We've begun to see more Zendesk tickets that are bouncebacks from fundraising emails where the email address has an obvious typo. We fix these manually when possible, but it's labor intensive. Can we batch find-and-replace some of these obvious errors to the most common email domains, in order to make deduping exact matches even more effective?
For example in Civi there are:
309 donor email addresses end in @yaho.com
541 donor email addresses end in @gmial.com
If it's not technically a challenge, are there any reasons not to prune the really obvious typos? This would also have the benefits of increasing the size of the email list, and saving @CCogdill_WMF and the DS team some time.
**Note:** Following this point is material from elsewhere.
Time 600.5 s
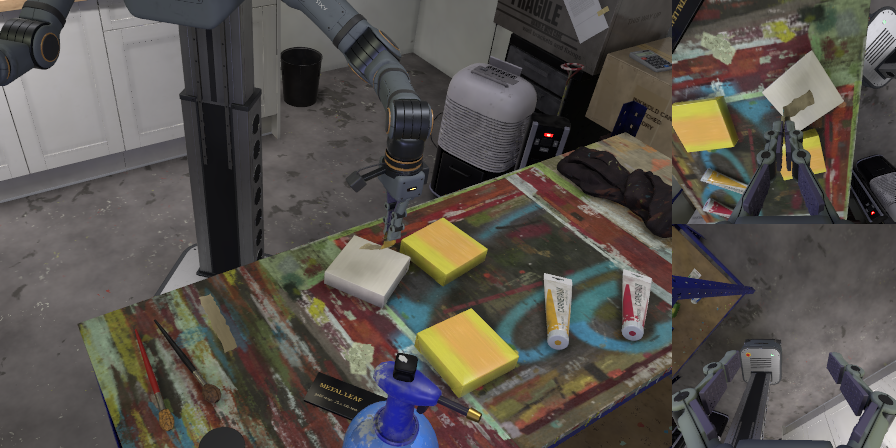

Update: after chatting with @DStrine, here are the top 20 varmints:
%@gmai.com = 1916 records
%@gamil.com = 999
%@gmal.com = 554
%@gmial.com = 541
%@gmil.com = 435
%@gmail.co = 427
%@gmail.om = 344
%@yaho.com = 309
%@gmail.cm = 293
%@homail.com = 190 * domain actually goes somewhere, to Microsoft
%@hotmal.com = 160 * domain actually goes somewhere, to Microsoft
%@yahoo.co = 123
%@hotmil.com = 118
%@hotmail.co = 115
%@yhaoo.com = 109
%@yahoo.om = 107
%@yahoo.cm = 107
%@yhoo.com = 100
%@gmail.vom = 97
%@hotmail.cm and also %@yahooo.com = 89
For aol, @aol.cm = 35 @aol.om = 35 @aol.co = 48 and then there's a lower level of typos for lots of other domains.